Deep profiling of gene expression across 18 human cancers
- Framework: This paper introduces DeepProfile, an unsupervised deep-learning model using an ensemble of Variational Autoencoders (VAEs) to create robust and biologically interpretable low-dimensional latent spaces from 50,211 transcriptomes across 18 human cancers.
- Key Biological Findings: Universal latent variables across all 18 cancers are driven by genes controlling immune cell activation, while cancer-specific variables define molecular subtypes.
- Clinical Associations: DeepProfile linked gene expression to clinical outcomes, finding that Tumour Mutation Burden (TMB) is associated with cell-cycle pathways, and patient survival correlates with DNA-mismatch repair and MHC class II antigen presentation pathway activity.
PubMed: 39690287 DOI: 10.1038/s41551-024-01290-8 Overview generated by: Gemini 2.5 Flash, 10/12/2025
Study Goal and DeepProfile Framework
This paper introduces DeepProfile, an unsupervised deep-learning framework designed to generate low-dimensional, robust, and biologically interpretable latent spaces from gene-expression data across multiple human cancers. The framework addresses key challenges in applying deep learning to cancer transcriptomics, namely the risk of overfitting, the non-deterministic nature of model training, and the “black box” problem of biological interpretability.
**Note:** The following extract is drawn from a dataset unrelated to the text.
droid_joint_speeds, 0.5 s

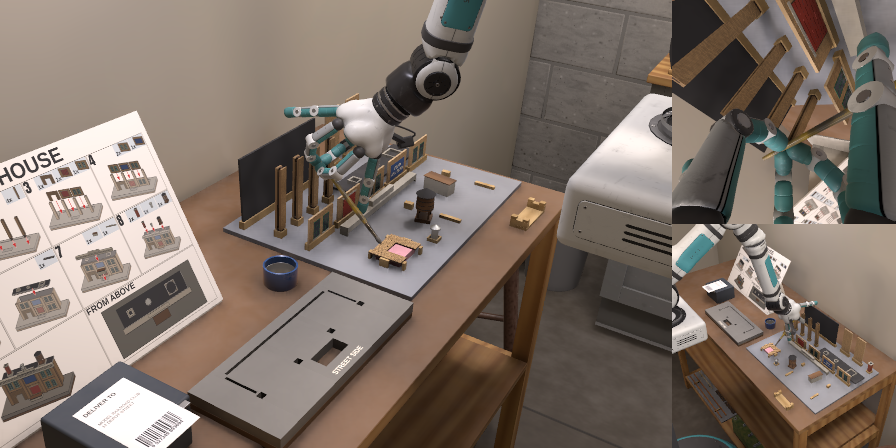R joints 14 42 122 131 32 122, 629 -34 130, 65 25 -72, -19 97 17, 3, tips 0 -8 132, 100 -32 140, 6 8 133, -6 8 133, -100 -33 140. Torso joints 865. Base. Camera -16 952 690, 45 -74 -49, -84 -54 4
Methods: Deep Learner and Interpreter Components
The DeepProfile framework is built upon three main components: Data Collector, Deep Learner, and Interpreter.
- Data Collector and Cohort: The analysis utilized a large cohort of 50,211 transcriptomes from 1,098 datasets across 18 human cancer types, primarily sourced from the Gene Expression Omnibus (GEO).
- Deep Learner (Ensemble VAE): The core model is an ensemble of Variational Autoencoders (VAEs). The VAE encodes high-dimensional gene expression signals into a low-dimensional latent space, typically composed of 150 latent variables. The ensemble approach integrates signals from hundreds of different VAE runs and latent dimension sizes to enhance model robustness and stability.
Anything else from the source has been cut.